Что-то щемяще грустное было в его глазах.
Я даже испугался. Весь день мы провели в исступлении. Мы кричали, выли, швыряли камни и гранаты, мы убивали, мы убили капитана, мы играли на граммофоне и напились, и горланили песни, мы нажрались у арабов, — мы прожили весь день в полном забвении самих себя. Блеск грусти в глазах Лум-Лума внезапно вернул мне всю полноту человеческого сознания. Это было невыносимо, и я пытался отделаться.
— Что же это, мсье Лум-Лум, — сказал я, — если с нами больше нет нашего доброго, незабвенного капитана, то, по-вашему, уже и воевать не надо?! Значит, если бы в церкви не оказалось кюре, то уже не надо и богу молиться? Так ли я вас понял, мсье?
Я говорил в том же шутовском тоне, какого мы держались весь этот страшный день, потому что шутовство заглушало голос рассудка, и это спасало нас.
Но этого тона Лум-Лум больше не принимал.
— Верно, — все так же грустно ответил он, — не стоит молиться этому богу. Я давно к нему присматриваюсь. Пусть его переведут на скотобойню и пусть ему бараны молятся…
Я отвернулся.
2Один за другим возвращались с передовой батальоны, участвовавшие в атаке. Однообразный топот ног усыплял.

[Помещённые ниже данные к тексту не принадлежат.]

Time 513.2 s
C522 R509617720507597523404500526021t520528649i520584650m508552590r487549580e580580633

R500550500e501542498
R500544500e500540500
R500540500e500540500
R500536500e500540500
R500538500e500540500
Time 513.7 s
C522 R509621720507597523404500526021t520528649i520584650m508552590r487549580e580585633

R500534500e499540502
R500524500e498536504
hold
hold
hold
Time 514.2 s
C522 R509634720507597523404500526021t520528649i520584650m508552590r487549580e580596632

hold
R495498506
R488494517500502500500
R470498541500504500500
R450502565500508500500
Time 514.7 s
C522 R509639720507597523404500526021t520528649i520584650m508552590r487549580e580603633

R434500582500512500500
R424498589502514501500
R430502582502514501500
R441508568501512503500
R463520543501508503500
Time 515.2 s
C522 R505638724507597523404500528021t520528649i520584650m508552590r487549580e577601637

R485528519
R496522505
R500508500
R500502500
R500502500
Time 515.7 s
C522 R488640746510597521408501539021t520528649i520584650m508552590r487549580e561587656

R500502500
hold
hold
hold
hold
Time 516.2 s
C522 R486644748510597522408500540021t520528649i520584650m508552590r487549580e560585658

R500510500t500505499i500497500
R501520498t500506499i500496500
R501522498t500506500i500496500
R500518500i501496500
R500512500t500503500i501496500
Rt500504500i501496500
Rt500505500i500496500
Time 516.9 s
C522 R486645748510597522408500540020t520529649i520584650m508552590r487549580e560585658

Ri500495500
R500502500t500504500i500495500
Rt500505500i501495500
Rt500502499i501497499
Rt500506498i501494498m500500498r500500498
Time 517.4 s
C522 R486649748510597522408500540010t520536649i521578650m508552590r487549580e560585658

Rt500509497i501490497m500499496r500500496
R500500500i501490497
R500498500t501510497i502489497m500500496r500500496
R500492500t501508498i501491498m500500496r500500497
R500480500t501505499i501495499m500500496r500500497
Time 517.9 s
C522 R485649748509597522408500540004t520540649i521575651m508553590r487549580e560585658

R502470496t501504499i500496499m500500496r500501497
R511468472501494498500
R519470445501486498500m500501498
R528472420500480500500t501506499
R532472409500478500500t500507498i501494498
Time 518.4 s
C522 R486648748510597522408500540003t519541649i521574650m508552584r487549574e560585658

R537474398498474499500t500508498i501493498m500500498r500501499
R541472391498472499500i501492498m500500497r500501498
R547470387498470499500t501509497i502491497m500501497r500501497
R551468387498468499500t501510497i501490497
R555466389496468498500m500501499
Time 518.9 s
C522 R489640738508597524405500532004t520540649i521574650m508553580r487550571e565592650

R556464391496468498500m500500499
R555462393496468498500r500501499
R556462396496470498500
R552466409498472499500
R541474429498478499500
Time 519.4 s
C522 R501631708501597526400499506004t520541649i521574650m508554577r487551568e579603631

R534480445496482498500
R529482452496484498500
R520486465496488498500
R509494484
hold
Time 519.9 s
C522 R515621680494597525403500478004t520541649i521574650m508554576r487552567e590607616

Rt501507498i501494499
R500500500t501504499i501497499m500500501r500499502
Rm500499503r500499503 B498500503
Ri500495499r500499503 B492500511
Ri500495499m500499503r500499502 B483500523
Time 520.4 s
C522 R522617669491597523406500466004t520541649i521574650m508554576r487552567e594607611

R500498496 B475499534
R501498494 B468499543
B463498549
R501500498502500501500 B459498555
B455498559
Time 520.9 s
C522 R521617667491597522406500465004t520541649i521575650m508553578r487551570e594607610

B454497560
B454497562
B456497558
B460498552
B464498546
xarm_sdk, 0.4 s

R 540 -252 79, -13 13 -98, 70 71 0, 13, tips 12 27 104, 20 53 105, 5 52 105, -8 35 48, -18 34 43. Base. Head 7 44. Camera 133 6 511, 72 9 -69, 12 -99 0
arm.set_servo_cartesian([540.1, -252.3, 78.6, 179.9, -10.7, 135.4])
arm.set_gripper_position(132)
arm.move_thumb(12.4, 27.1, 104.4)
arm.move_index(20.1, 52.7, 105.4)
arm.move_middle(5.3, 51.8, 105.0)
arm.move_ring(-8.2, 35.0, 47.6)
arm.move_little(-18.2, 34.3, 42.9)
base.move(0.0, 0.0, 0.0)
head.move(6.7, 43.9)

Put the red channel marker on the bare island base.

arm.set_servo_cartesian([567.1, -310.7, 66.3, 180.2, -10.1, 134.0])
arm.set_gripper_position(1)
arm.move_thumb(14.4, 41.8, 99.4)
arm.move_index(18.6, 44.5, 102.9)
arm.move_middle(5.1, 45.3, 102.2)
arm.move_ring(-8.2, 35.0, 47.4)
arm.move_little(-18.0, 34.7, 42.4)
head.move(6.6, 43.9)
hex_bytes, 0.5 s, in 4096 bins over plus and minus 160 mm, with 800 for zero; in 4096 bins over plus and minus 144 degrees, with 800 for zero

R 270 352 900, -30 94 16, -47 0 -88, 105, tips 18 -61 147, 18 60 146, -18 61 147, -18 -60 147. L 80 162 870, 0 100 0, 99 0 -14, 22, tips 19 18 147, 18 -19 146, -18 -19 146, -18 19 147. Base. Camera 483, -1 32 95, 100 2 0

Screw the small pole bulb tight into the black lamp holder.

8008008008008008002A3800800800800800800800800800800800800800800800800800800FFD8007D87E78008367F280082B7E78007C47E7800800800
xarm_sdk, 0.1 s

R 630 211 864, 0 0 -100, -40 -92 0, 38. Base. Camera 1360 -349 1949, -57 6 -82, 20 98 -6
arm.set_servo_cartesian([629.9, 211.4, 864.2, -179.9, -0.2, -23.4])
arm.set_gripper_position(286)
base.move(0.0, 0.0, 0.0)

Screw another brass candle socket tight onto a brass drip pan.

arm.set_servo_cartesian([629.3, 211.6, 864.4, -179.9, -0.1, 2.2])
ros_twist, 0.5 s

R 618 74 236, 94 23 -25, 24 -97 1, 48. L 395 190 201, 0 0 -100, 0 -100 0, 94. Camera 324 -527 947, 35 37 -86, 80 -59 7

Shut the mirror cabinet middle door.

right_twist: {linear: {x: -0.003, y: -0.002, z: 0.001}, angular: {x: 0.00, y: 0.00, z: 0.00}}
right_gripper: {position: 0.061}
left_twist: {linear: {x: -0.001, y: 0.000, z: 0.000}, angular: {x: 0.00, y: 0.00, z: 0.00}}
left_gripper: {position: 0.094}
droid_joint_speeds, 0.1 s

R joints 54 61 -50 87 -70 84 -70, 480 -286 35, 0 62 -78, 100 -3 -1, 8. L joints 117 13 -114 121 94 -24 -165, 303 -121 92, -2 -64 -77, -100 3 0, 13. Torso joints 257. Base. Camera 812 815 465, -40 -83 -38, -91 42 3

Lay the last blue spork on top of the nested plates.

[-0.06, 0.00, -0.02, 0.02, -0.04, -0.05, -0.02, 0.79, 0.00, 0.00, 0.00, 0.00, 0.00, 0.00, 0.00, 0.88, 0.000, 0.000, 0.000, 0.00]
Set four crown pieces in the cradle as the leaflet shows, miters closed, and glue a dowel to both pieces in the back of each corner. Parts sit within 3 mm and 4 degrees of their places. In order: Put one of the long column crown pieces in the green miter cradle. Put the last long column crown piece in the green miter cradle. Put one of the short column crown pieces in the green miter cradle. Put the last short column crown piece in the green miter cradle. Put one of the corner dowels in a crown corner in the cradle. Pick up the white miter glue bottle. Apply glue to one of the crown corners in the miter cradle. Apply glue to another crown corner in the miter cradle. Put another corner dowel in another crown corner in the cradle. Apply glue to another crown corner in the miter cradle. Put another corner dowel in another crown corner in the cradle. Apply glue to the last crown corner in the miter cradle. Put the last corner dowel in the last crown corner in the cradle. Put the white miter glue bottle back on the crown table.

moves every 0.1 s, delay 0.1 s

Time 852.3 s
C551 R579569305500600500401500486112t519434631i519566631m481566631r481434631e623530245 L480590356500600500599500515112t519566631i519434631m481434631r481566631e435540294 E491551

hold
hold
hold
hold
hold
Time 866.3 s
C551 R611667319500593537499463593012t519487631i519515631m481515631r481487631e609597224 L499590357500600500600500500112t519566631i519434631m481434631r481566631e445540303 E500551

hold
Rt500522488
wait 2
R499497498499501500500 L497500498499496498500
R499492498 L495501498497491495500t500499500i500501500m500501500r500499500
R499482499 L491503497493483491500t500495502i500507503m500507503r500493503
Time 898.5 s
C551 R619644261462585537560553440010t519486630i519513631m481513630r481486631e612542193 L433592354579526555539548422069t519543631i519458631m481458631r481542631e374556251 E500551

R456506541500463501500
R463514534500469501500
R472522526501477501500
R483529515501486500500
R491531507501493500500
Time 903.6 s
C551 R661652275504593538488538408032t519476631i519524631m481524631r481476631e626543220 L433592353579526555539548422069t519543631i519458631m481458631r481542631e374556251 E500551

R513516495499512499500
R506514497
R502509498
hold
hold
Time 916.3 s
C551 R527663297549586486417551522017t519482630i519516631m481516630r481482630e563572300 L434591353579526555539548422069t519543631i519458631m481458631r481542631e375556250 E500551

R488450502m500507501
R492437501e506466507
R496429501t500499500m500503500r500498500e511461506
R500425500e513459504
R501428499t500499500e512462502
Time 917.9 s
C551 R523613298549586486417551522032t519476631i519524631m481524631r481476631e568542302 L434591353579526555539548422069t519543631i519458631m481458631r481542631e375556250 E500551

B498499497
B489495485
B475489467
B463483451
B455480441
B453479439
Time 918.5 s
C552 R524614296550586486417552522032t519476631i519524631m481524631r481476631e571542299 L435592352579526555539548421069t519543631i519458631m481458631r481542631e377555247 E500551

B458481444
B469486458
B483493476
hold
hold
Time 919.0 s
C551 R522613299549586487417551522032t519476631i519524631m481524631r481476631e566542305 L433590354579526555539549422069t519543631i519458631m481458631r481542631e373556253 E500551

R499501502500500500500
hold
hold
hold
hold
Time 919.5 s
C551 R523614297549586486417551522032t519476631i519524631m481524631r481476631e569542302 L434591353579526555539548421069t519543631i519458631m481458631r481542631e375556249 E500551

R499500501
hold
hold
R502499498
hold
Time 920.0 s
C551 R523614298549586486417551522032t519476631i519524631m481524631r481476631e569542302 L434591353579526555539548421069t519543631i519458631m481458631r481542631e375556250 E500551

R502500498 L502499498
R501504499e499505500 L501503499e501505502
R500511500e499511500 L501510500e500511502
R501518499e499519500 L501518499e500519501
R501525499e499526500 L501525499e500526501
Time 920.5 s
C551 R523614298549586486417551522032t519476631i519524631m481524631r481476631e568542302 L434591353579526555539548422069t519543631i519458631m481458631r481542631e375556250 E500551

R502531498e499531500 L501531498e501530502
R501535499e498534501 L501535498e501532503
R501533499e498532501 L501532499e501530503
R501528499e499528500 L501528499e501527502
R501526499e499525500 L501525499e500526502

— Однако, — сказал я, — где все-таки наши?
— Да! — подхватил Поджи. — Где ваши? Неужели все перебиты и некому возвращаться? Это было бы самое удачное для нас, мои красавцы! Я представляю себе рожу вашего капитана, когда он узнает, что вы оставили поле битвы и пошли к арабам лопать кус-кус! С капитаном Персье шутки плохи.
— Ерунда! — равнодушно возразил Лум-Лум. — Нам с Самоваром капитан Персье слова не скажет. Мы с ним в самых лучших отношениях.
— Капитан Персье?! — воскликнул Поджи. — Не верю! Не тот человек. Скажу откровенно, у нас, в четвертой роте, ему бы давно проветрили кишки. При первом удобном случае. Клянусь тебе в этом, рюско!
— Что-о? Как это можно убивать своих командиров? — строго сказал Лум-Лум. — Выпускать этак вот на ветер офицерские кишки или, как хвалятся некоторые, стрелять офицерам в затылок во время атаки? Это черт знает что! Это прямо черт знает что!..
Ирония, звучавшая в голосе Лум-Лума, не доходила до Поджи.
— Я тебе так скажу, Лум-Лум, — серьезно возразил он. — Я тебе скажу насчет кишок и затылка, что я не хирург. Но я считаю, что если тип стоит у тебя поперек жизни, бей его, куда ближе, и не попадайся. Это моя теория!
Меня смешила серьезность, с какой он поучал Лум- Лума. Мне снова стало весело. Я чуть было не рассказал, что вышло с капитаном Персье, но Лум-Лум незаметно толкнул меня локтем и посмотрел строго. Я замолчал.
В нескольких шагах от нас, на заднем дворе, протрещал короткий револьверный выстрел. За ним через минуту последовало еще несколько. Послышалось необычайное, протяжное конское ржанье.
На заднем дворе оказался ветеринарный пункт. Двое здоровенных санитаров и какой-то оглохший и суматошный артиллерист пристреливали больных и раненых лошадей.
Несколько туш валялось уже под забором. В углу ждал своей очереди тощий белый конь. Освещенный факелом, он глядел грустными глазами на убитого товарища и зализывал ему кровоточащие ноздри. Время от времени конь тихо ржал, но это было особенное ржание — оно напоминало плач или вой.
Мы ушли за ограду и сели на завалинке. Но стрельба на ветеринарном пункте участилась. Лошади выли. Араб завернул голову в бурнус, чтобы не слышать. Поджи сидел мрачный.
— За что лошади страдают? — сказал он глухим голосом. — Лошадей-то за что убивают? Ведь лошадям война не нужна!